Brianna is now talking to Stephenie. I don't know what she is trying to do. She knows she's on the block at least where Jamie and Lydia are concerned, but instead of trying to sell Stephenie some reasons as to why she should stay, Brianna instead tells Stephenie that Lydia is some shifty person because Lydia has never looked into her eyes before and also because Brianna is a "good at reading people". Hilariously, she wonders to the camera how it can be that people actually perceive her as the weakest link in the tribe. Isn't that crazy? I mean, all she did was to just stand there and not doing anything, right in front of her tribemates, during the last Immunity Challenge, and now they have the nerve to consider her weak? They are not as good at reading people as Brianna so really, how dare they indeed. Brianna concludes to the camera that she is basing her vote tonight on trust and other ambiguous rubbish too many people use as an excuse to vote out people they don't like on a petty level. Meanwhile, Gary is basing his vote on "athletic ability".
Night time, Tribal Council. Probby mildly ribs Stephenie on being on the losing tribe again and then gets down to business: Brianna. Even Probby points out that while Lydia was at least trying, Brianna just stood there. Brianna insists that she is trying her best, which, come to think of it, isn't something that will reassure the others. If that's her best, then she can't be any good at all, that kind of thing.

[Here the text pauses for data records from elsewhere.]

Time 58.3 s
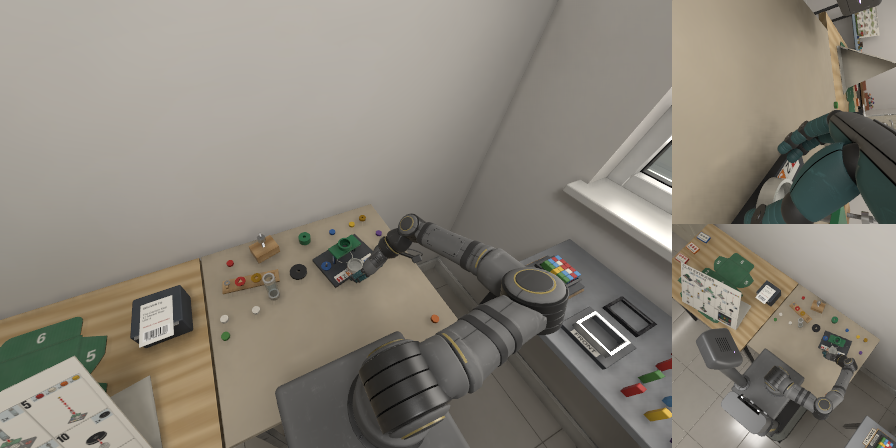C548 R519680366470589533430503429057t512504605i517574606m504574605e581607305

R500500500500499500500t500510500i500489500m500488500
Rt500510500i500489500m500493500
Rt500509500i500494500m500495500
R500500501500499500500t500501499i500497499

Jamie gives this powerful eyeroll because Brianna isn't crazy or pretty enough for her. Although if you ask me, Brianna may actually meet Jamie's "crazy" quota. Brian says that Nookum may be more athletic but the Yowza like each other better, so there. The Nookum will be so heartbroken to hear this, I tell you. Amy insists that her ankle will not hold her back. She actually goes out to say that voting her out will be a mistake. Ooh, now to see if the Yowzas will take her up on that...
Voting time. Lydia and Rafe vote. Brianna votes for Lydia because Lydia never looked her in the eye when they talked. The eyes! It's all about the eyes! Brian votes. Jamie votes for Brianna, saying that the "girly-girl" should go back to the "shopping mall". Oh Jamie. His mother, after watching this, is going to slap him silly and then he'll be grounded for two weeks. Amy and Gary vote. Stephenie finally votes, but while her vote is not shown, she says nonetheless to the camera, "I have to do what's right for this tribe right now. We've got to win Immunity. I can't be on a losing streak anymore!" Yes, because everything is about Stephenie. Pffft!

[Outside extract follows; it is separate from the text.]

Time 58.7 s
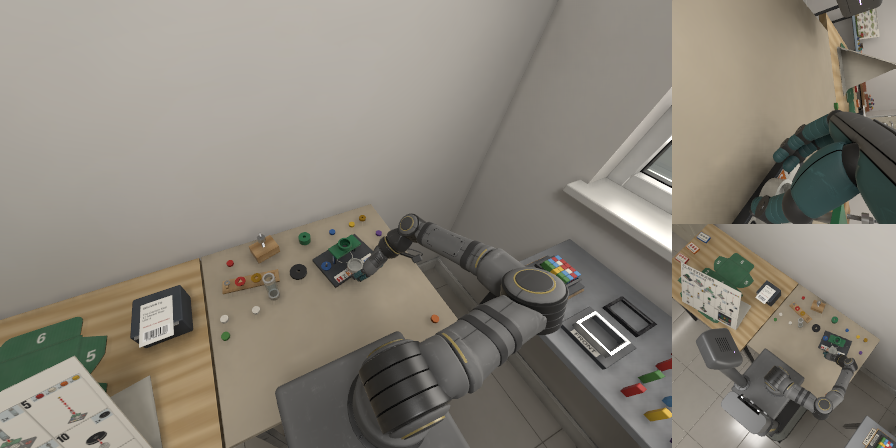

Brianna may thinks that she reads Lydia like a bad book but the others unanimously give her the heave-ho. Probby snuffs out her torch and sends her down the long and winding road to Loser Lodge. He then tells the others that it may not be so smart to vote on "physical strength". Yes, be like that idiot male tribe on Vanuatu and vote out the young buff ones so that they are eaten alive come the merge! Brianna in her final words says that maybe she isn't athletic enough but it's still the best experience of her life, being on this show, yadda yadda yadda. And then she's gone and I have one less nondescript bimbo's name to remember. Hurrah!